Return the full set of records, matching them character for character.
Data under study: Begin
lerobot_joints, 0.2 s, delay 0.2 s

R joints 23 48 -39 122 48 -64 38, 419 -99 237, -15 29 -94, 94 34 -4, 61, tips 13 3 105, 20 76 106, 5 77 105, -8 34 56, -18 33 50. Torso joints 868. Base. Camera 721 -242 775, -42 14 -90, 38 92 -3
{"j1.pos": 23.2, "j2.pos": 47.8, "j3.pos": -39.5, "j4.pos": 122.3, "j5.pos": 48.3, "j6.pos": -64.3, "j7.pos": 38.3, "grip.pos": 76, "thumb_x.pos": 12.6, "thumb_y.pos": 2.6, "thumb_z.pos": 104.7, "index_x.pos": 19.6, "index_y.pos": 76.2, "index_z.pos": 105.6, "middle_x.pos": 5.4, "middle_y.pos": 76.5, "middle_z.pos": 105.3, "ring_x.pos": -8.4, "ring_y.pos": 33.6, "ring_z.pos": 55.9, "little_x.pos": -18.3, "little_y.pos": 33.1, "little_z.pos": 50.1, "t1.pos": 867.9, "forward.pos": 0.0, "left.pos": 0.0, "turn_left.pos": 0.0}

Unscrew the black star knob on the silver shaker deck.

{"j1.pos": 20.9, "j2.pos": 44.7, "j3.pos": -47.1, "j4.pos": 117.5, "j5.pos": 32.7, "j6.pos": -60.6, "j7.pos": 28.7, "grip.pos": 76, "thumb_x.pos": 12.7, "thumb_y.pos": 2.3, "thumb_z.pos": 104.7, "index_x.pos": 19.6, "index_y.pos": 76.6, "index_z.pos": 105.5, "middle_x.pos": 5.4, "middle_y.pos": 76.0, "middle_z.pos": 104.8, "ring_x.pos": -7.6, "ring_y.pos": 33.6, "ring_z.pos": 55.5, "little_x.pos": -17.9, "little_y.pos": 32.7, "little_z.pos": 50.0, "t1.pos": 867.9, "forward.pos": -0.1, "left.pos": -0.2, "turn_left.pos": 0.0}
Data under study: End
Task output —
lerobot_joints, 0.2 s, delay 0.2 s

R joints 23 48 -39 122 48 -64 38, 419 -99 237, -15 29 -94, 94 34 -4, 61, tips 13 3 105, 20 76 106, 5 77 105, -8 34 56, -18 33 50. Torso joints 868. Base. Camera 721 -242 775, -42 14 -90, 38 92 -3
{"j1.pos": 23.2, "j2.pos": 47.8, "j3.pos": -39.5, "j4.pos": 122.3, "j5.pos": 48.3, "j6.pos": -64.3, "j7.pos": 38.3, "grip.pos": 76, "thumb_x.pos": 12.6, "thumb_y.pos": 2.6, "thumb_z.pos": 104.7, "index_x.pos": 19.6, "index_y.pos": 76.2, "index_z.pos": 105.6, "middle_x.pos": 5.4, "middle_y.pos": 76.5, "middle_z.pos": 105.3, "ring_x.pos": -8.4, "ring_y.pos": 33.6, "ring_z.pos": 55.9, "little_x.pos": -18.3, "little_y.pos": 33.1, "little_z.pos": 50.1, "t1.pos": 867.9, "forward.pos": 0.0, "left.pos": 0.0, "turn_left.pos": 0.0}

Unscrew the black star knob on the silver shaker deck.

{"j1.pos": 20.9, "j2.pos": 44.7, "j3.pos": -47.1, "j4.pos": 117.5, "j5.pos": 32.7, "j6.pos": -60.6, "j7.pos": 28.7, "grip.pos": 76, "thumb_x.pos": 12.7, "thumb_y.pos": 2.3, "thumb_z.pos": 104.7, "index_x.pos": 19.6, "index_y.pos": 76.6, "index_z.pos": 105.5, "middle_x.pos": 5.4, "middle_y.pos": 76.0, "middle_z.pos": 104.8, "ring_x.pos": -7.6, "ring_y.pos": 33.6, "ring_z.pos": 55.5, "little_x.pos": -17.9, "little_y.pos": 32.7, "little_z.pos": 50.0, "t1.pos": 867.9, "forward.pos": -0.1, "left.pos": -0.2, "turn_left.pos": 0.0}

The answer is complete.